What Fascias and Soffits Actually Are
Stand on the pavement and look up at the edge of your roof. The board fixed along that edge — the one the gutter hangs off — is the fascia. The board tucked flat underneath it, sealing the gap between the fascia and the wall, is the soffit. On a gable end, the boards that follow the slope of the roof are called bargeboards. Between them they do two jobs: they carry the guttering, and they close off the roofline so weather, birds and wasps stay out of your loft.
What Goes Wrong With Timber Rooflines
Most rooflines on older Tower Hamlets houses are original painted timber, and timber is fine right up until the paint fails. Once water gets in, the boards rot quietly from the back. The gutter brackets pull loose because the screws have nothing solid left to bite into, so the gutter sags and overflows. Birds and wasps find the gaps in a rotten soffit and set up home in your loft. Worst of all, damp tracks from the rotten board into the rafter feet behind it — and what should have been a board swap quietly becomes a carpentry job.
Signs you can spot from the ground: flaking or bubbling paint, dark damp staining, boards that look bowed or sagging, a gutter pulling away from the roofline, or birds disappearing under the eaves.
Replacement in UPVC
We strip the old boards back and fit new UPVC fascias, soffits and bargeboards. UPVC never needs painting — a wipe down every so often and that's it. We fit ventilation strips as standard: soffit vents let air move through the loft and stop condensation building up, which is a real problem in insulated Victorian terraces — the insulation keeps the heat in, but without ventilation the moisture has nowhere to go and ends up soaking the roof timbers.
Capping Over vs Full Replacement — The Honest Version
Capping means fixing new UPVC over the top of your existing timber boards rather than removing them. Here's the honest version: capping over sound, dry timber is perfectly fine and cheaper. Capping over rot just hides it — the boards keep rotting behind the plastic and eventually the fixings let go, gutter and all. The only way to know which yours is, is to get up there and check the timber. That's what we do, and we'll tell you straight which route your roofline needs.
Colours and Finishes
White is the classic choice and suits most of the borough's terraces. If you want something different, UPVC also comes in anthracite grey and woodgrain finishes that sit well on period frontages without the upkeep of paint.

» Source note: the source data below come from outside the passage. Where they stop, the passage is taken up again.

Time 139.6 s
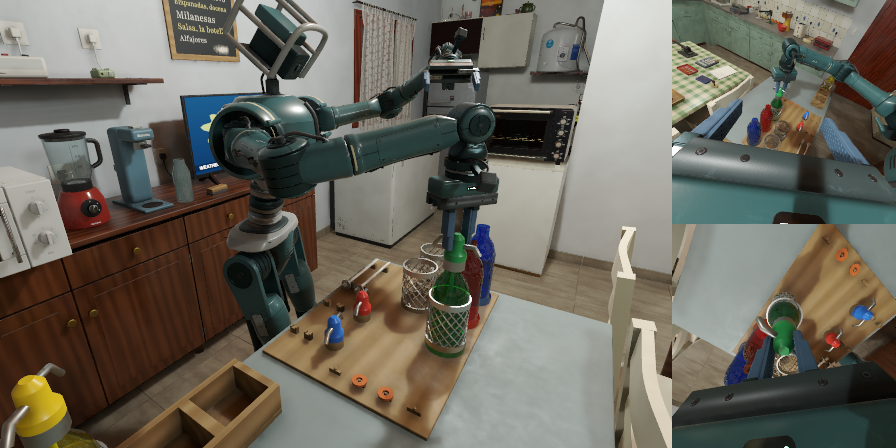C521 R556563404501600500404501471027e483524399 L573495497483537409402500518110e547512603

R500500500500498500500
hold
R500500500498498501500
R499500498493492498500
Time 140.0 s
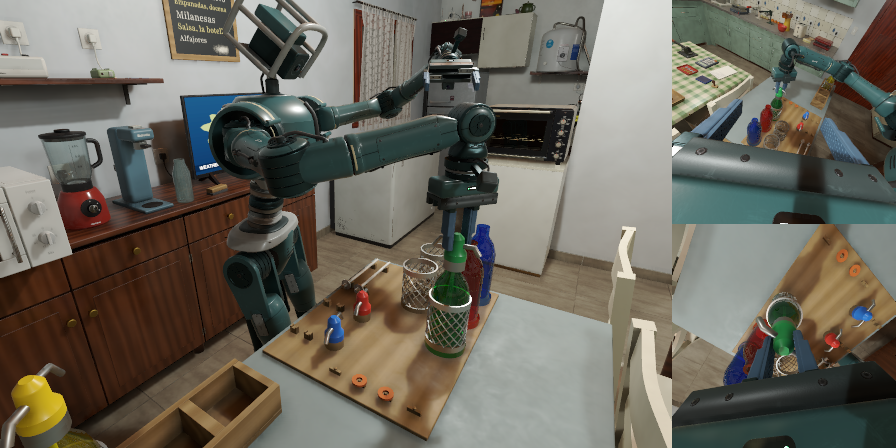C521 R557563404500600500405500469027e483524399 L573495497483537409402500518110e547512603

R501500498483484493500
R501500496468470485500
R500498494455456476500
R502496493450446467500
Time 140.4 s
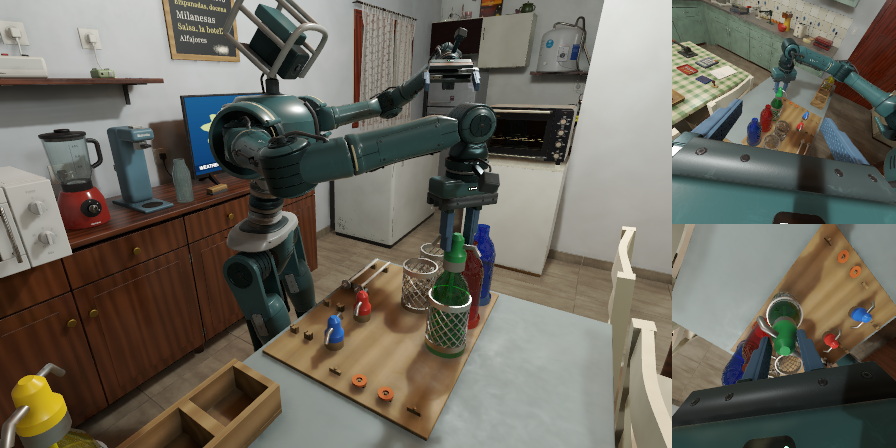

Worth Doing Alongside the Gutters
New fascias and old gutters rarely make sense — the gutters have to come off to do the boards anyway, and the access is the expensive part of the job. Most customers have us fit new guttering at the same time; see our gutter repairs and replacement page for the options. If your gutters are sound and just need clearing, our gutter cleaning service covers that on its own.
What It Costs
Roofline work is priced per metre, and the figure depends on access, how many storeys, and whether it's capping or full replacement. As a rough guide, a complete roofline refresh on a two-storey mid-terrace — new fascias, soffits and gutters, front and back — typically lands in the low thousands. You'll always get a written quote before we start, with no obligation and no call-out charge.